Lieve ripresa per i prezzi al metro quadro

La fase di progressiva accelerazione del comparto immobiliare è confermata anche dai dati dell’Agenzia delle Entrate, con il numero delle compravendite residenziali in crescita del +5,6% nel terzo trimestre 2018 rispetto allo stesso periodo del 2017. Continua quindi l’espansione del mercato immobiliare, in atto da oltre quattro anni consecutivi, favorita anche da valori di mercato ancora appetibili.

A questo riguardo, una indicazione particolarmente interessante arriva anche dall’andamento dei prezzi al mq degli immobili forniti in garanzia al mutuo, che nel terzo trimestre 2018 hanno fatto segnare un aumento pari al +0,8%. Una dinamica positiva che è la prima registrata a partire dall’anno 2011, e che ancora lascia i valori lontani dai livelli pre crisi. Analizzando il prezzo/mq degli immobili oggetto di garanzia sul periodo 2011/2017, infatti, emerge una contrazione media dei prezzi degli immobili pari a -22,2%.

In particolare, a sostenere la ripresa del prezzo/mq sul trimestre sono stati gli immobili nuovi, con un +3,8% delle loro quotazioni rispetto al terzo trimestre 2017, mentre il prezzo/mq degli immobili usati mostra dinamiche sempre positive ma meno marcate, segnando un +0,8%. 

 “Il mercato residenziale italiano - afferma Stefano Magnolfi, Executive Director Crif Real Estate Services - sta cercando di intraprendere la strada della ripresa non solo sul fronte del numero di transazioni effettuate ma anche con riferimento ai prezzi, sebbene i rialzi di questi ultimi siano concentrati soprattutto sul segmento del nuovo, sinonimo di una qualità migliore rispetto alle abitazioni usate.
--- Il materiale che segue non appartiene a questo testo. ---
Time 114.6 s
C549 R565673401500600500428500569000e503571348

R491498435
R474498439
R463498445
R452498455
Una qualità che oramai è pressoché imprescindibile per le esigenze di una domanda sempre più selettiva, soprattutto in termini di efficientamento energetico”.
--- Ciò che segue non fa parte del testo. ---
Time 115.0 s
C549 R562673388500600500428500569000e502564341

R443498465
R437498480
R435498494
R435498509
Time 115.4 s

Approfondendo il trend dei prezzi/mq sul terzo trimestre 2018 a livello geografico, l’incremento maggiore si registra nel Centro, con un +1,9% rispetto al terzo trimestre 2017, e nel Nord Ovest con un +0,3%, mentre nelle macro aree Nord Est e Sud e Isole si registrano rispettivamente riduzioni del -1,3% e del -1,0%.